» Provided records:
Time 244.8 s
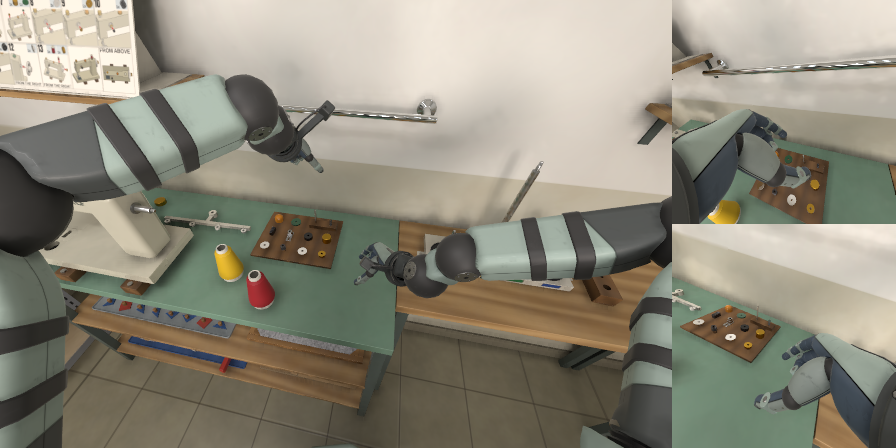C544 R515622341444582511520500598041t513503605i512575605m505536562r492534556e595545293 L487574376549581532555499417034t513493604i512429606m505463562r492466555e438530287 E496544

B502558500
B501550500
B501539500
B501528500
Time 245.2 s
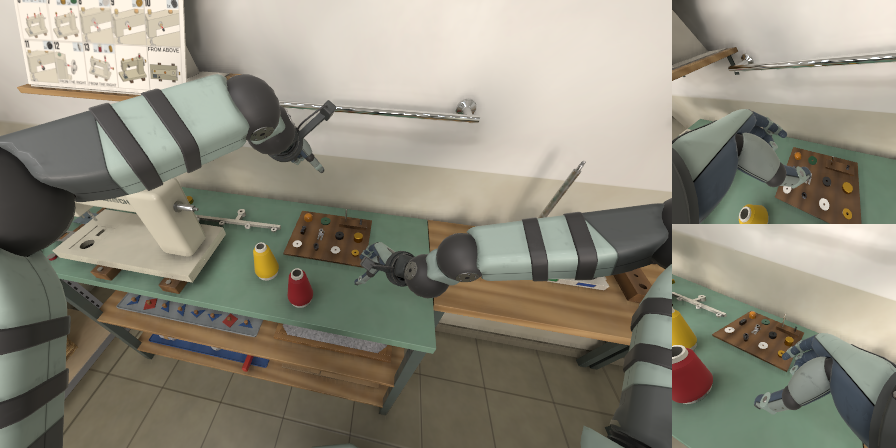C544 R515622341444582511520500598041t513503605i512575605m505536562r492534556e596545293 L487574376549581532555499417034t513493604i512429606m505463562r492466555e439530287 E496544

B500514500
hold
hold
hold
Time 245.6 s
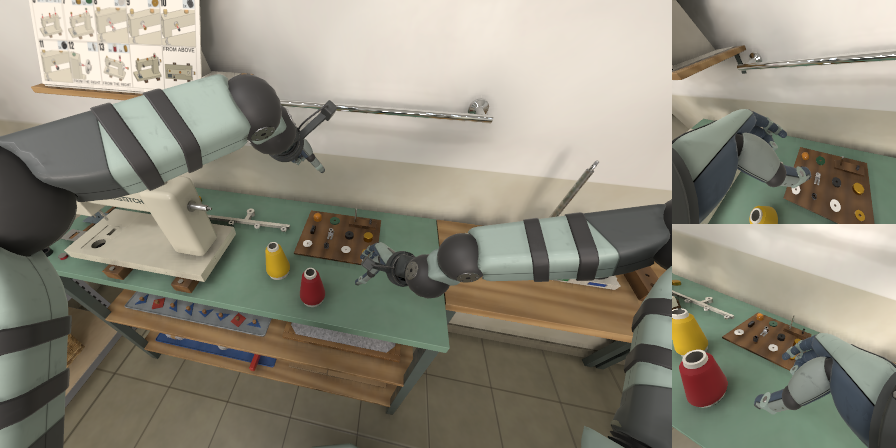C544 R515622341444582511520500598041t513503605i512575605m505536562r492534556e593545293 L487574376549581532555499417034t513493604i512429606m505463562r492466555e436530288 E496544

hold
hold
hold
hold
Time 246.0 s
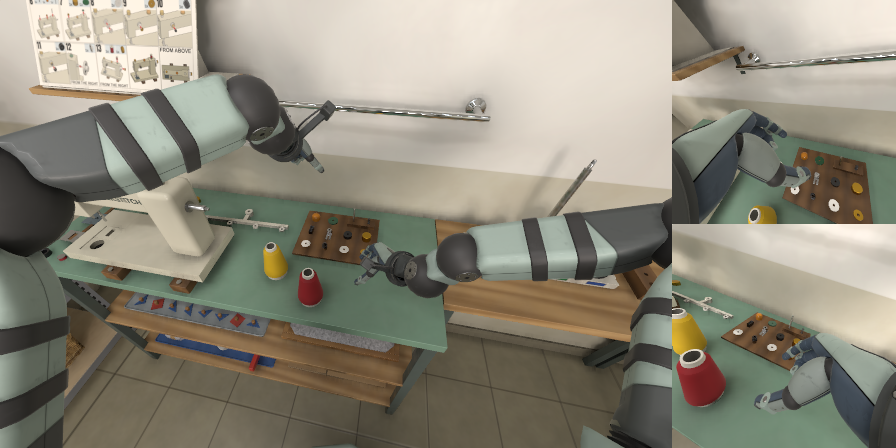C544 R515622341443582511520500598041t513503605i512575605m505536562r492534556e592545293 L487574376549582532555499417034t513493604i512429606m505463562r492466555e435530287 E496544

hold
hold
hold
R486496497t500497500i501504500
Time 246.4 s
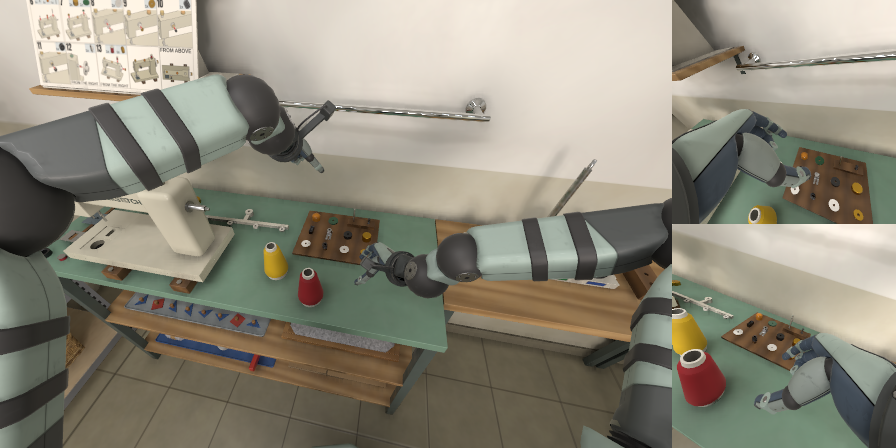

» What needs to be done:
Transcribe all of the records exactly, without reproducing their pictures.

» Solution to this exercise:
Time 244.8 s
C544 R515622341444582511520500598041t513503605i512575605m505536562r492534556e595545293 L487574376549581532555499417034t513493604i512429606m505463562r492466555e438530287 E496544

B502558500
B501550500
B501539500
B501528500
Time 245.2 s
C544 R515622341444582511520500598041t513503605i512575605m505536562r492534556e596545293 L487574376549581532555499417034t513493604i512429606m505463562r492466555e439530287 E496544

B500514500
hold
hold
hold
Time 245.6 s
C544 R515622341444582511520500598041t513503605i512575605m505536562r492534556e593545293 L487574376549581532555499417034t513493604i512429606m505463562r492466555e436530288 E496544

hold
hold
hold
hold
Time 246.0 s
C544 R515622341443582511520500598041t513503605i512575605m505536562r492534556e592545293 L487574376549582532555499417034t513493604i512429606m505463562r492466555e435530287 E496544

hold
hold
hold
R486496497t500497500i501504500
Time 246.4 s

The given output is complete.